Behavioral Bias of Vision-Language Models: A Behavioral Finance View
Yuhang Xiao, Yudi Lin, Ming-Chang Chiu
TL;DR
The paper addresses whether LVLMs exhibit human-like behavioral biases in finance. It introduces an end-to-end framework with the DynoStock multimodal dataset, carefully designed prompts, and a Behavioral Bias Index to quantify recency and authority biases in stock-movement predictions after EPS reports. The study finds that open-source LVLMs exhibit significant biases, while GPT-4o remains largely unbiased, suggesting that scale and curated data contribute to bias resilience. This work provides a practical methodology for evaluating and mitigating interdisciplinary biases in LVLMs, with implications for robust financially-aware AI systems and robo-advisors.
Abstract
Large Vision-Language Models (LVLMs) evolve rapidly as Large Language Models (LLMs) was equipped with vision modules to create more human-like models. However, we should carefully evaluate their applications in different domains, as they may possess undesired biases. Our work studies the potential behavioral biases of LVLMs from a behavioral finance perspective, an interdisciplinary subject that jointly considers finance and psychology.
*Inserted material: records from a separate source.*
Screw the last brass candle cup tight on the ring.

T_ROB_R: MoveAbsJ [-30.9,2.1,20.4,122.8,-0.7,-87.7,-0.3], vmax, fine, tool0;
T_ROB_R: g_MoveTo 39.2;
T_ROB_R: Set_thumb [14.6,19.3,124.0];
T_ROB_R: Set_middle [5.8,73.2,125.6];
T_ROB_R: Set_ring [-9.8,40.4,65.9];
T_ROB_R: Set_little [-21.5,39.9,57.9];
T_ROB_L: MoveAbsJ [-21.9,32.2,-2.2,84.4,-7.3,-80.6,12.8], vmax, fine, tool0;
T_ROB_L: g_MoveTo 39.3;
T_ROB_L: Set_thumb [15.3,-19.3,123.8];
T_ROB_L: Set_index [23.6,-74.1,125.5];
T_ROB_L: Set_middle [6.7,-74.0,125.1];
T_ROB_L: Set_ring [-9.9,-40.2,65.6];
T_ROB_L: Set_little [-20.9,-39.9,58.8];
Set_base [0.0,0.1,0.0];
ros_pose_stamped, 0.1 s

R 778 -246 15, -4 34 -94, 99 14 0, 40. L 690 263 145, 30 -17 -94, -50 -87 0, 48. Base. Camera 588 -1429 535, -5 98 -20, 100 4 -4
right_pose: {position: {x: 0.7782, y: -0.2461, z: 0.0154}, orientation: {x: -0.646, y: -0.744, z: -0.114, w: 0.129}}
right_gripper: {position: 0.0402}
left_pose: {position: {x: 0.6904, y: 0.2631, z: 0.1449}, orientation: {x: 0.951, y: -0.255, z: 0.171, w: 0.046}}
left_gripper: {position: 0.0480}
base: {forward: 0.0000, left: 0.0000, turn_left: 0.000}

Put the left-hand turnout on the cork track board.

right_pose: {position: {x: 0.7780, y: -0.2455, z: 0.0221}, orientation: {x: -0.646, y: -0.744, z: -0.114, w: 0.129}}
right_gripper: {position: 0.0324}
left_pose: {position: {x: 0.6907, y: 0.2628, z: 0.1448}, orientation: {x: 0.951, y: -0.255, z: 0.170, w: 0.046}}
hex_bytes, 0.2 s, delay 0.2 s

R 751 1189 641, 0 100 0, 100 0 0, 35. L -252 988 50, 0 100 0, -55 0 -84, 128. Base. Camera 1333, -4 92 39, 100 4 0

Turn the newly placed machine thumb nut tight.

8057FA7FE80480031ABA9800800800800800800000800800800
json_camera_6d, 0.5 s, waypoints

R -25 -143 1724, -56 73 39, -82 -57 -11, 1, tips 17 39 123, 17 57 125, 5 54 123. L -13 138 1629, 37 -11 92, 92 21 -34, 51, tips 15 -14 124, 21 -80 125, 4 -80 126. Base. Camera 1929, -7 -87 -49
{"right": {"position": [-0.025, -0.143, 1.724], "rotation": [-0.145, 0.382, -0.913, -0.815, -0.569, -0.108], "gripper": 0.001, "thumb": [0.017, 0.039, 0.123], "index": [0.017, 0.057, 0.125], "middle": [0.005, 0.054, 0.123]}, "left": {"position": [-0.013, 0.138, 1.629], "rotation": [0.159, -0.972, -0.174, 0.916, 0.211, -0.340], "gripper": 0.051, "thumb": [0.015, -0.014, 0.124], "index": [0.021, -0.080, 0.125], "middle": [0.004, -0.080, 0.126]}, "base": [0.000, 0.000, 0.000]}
We propose an end-to-end framework, from data collection to new evaluation metrics, to assess LVLMs' reasoning capabilities and the dynamic behaviors manifested in two established human financial behavioral biases: recency bias and authority bias. Our evaluations find that recent open-source LVLMs such as LLaVA-NeXT, MobileVLM-V2, Mini-Gemini, MiniCPM-Llama3-V 2.5 and Phi-3-vision-128k suffer significantly from these two biases, while the proprietary model GPT-4o is negligibly impacted. Our observations highlight directions in which open-source models can improve. The code is available at https://github.com/mydcxiao/vlm_behavioral_fin.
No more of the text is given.